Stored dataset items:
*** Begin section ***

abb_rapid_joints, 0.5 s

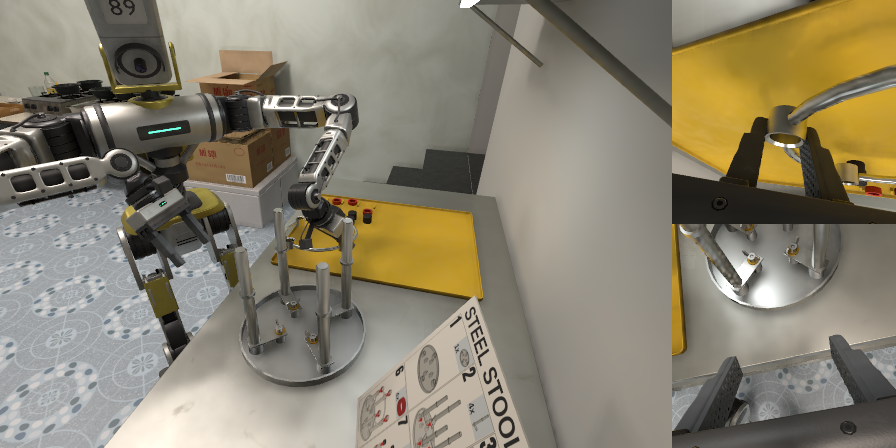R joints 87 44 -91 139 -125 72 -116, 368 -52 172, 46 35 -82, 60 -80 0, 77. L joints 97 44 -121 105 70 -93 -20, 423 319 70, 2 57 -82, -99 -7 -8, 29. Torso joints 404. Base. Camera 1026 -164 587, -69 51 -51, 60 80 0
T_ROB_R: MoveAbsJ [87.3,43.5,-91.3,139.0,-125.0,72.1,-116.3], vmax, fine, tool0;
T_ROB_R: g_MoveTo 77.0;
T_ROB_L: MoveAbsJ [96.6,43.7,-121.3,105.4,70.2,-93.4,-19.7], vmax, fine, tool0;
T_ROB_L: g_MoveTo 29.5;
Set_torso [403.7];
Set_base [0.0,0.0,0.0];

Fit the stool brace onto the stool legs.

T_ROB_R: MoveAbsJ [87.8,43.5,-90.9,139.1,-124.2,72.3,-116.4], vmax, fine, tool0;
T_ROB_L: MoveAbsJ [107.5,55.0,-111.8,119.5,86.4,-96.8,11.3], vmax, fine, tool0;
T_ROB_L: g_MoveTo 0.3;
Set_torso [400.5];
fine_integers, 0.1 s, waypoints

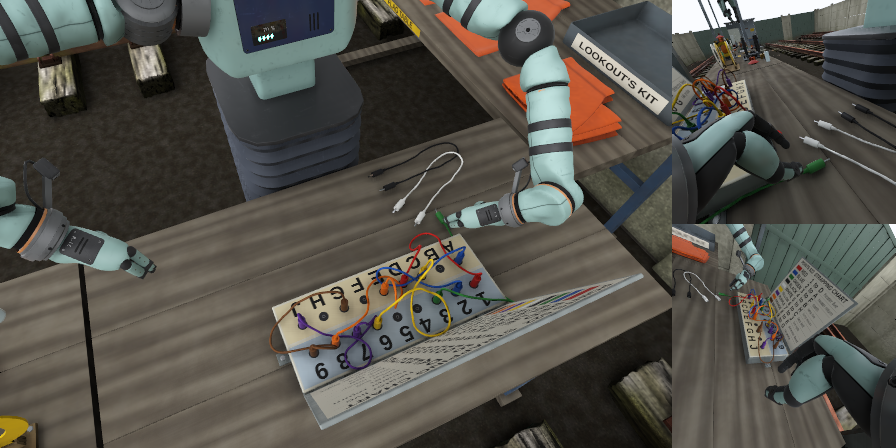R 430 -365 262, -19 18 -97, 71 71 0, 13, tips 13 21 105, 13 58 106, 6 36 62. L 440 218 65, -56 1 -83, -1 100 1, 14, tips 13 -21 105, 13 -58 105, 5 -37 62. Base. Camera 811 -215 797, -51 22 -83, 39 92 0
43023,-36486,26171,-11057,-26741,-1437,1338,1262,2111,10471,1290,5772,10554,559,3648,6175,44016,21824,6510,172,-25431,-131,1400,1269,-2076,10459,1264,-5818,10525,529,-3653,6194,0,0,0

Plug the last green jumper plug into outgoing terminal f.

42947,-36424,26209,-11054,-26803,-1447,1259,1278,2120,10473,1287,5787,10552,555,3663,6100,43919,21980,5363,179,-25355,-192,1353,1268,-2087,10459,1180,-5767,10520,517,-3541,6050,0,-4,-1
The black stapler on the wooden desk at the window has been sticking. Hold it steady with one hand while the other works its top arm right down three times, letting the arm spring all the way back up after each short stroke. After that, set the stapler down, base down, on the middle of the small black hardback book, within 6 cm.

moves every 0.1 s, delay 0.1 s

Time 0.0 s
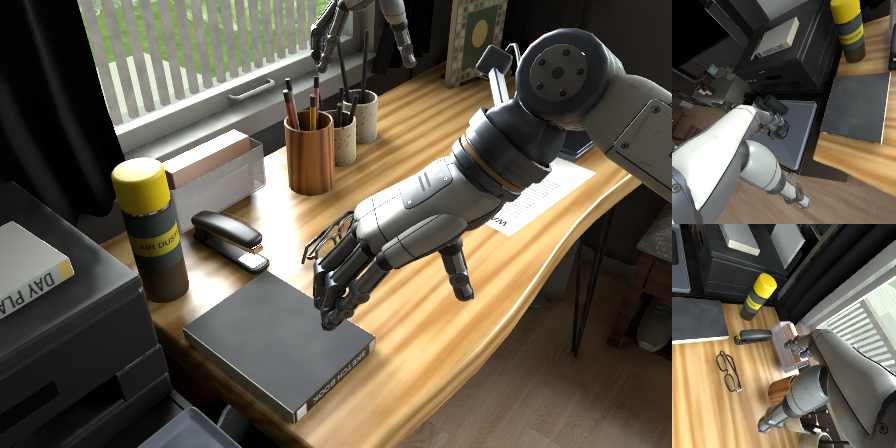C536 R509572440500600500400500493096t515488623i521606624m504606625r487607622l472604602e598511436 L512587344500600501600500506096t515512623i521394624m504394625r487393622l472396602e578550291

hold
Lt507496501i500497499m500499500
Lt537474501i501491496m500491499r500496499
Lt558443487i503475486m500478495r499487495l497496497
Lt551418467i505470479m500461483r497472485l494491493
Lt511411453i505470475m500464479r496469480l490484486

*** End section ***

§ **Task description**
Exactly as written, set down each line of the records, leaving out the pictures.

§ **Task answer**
abb_rapid_joints, 0.5 s

R joints 87 44 -91 139 -125 72 -116, 368 -52 172, 46 35 -82, 60 -80 0, 77. L joints 97 44 -121 105 70 -93 -20, 423 319 70, 2 57 -82, -99 -7 -8, 29. Torso joints 404. Base. Camera 1026 -164 587, -69 51 -51, 60 80 0
T_ROB_R: MoveAbsJ [87.3,43.5,-91.3,139.0,-125.0,72.1,-116.3], vmax, fine, tool0;
T_ROB_R: g_MoveTo 77.0;
T_ROB_L: MoveAbsJ [96.6,43.7,-121.3,105.4,70.2,-93.4,-19.7], vmax, fine, tool0;
T_ROB_L: g_MoveTo 29.5;
Set_torso [403.7];
Set_base [0.0,0.0,0.0];

Fit the stool brace onto the stool legs.

T_ROB_R: MoveAbsJ [87.8,43.5,-90.9,139.1,-124.2,72.3,-116.4], vmax, fine, tool0;
T_ROB_L: MoveAbsJ [107.5,55.0,-111.8,119.5,86.4,-96.8,11.3], vmax, fine, tool0;
T_ROB_L: g_MoveTo 0.3;
Set_torso [400.5];
fine_integers, 0.1 s, waypoints

R 430 -365 262, -19 18 -97, 71 71 0, 13, tips 13 21 105, 13 58 106, 6 36 62. L 440 218 65, -56 1 -83, -1 100 1, 14, tips 13 -21 105, 13 -58 105, 5 -37 62. Base. Camera 811 -215 797, -51 22 -83, 39 92 0
43023,-36486,26171,-11057,-26741,-1437,1338,1262,2111,10471,1290,5772,10554,559,3648,6175,44016,21824,6510,172,-25431,-131,1400,1269,-2076,10459,1264,-5818,10525,529,-3653,6194,0,0,0

Plug the last green jumper plug into outgoing terminal f.

42947,-36424,26209,-11054,-26803,-1447,1259,1278,2120,10473,1287,5787,10552,555,3663,6100,43919,21980,5363,179,-25355,-192,1353,1268,-2087,10459,1180,-5767,10520,517,-3541,6050,0,-4,-1
The black stapler on the wooden desk at the window has been sticking. Hold it steady with one hand while the other works its top arm right down three times, letting the arm spring all the way back up after each short stroke. After that, set the stapler down, base down, on the middle of the small black hardback book, within 6 cm.

moves every 0.1 s, delay 0.1 s

Time 0.0 s
C536 R509572440500600500400500493096t515488623i521606624m504606625r487607622l472604602e598511436 L512587344500600501600500506096t515512623i521394624m504394625r487393622l472396602e578550291

hold
Lt507496501i500497499m500499500
Lt537474501i501491496m500491499r500496499
Lt558443487i503475486m500478495r499487495l497496497
Lt551418467i505470479m500461483r497472485l494491493
Lt511411453i505470475m500464479r496469480l490484486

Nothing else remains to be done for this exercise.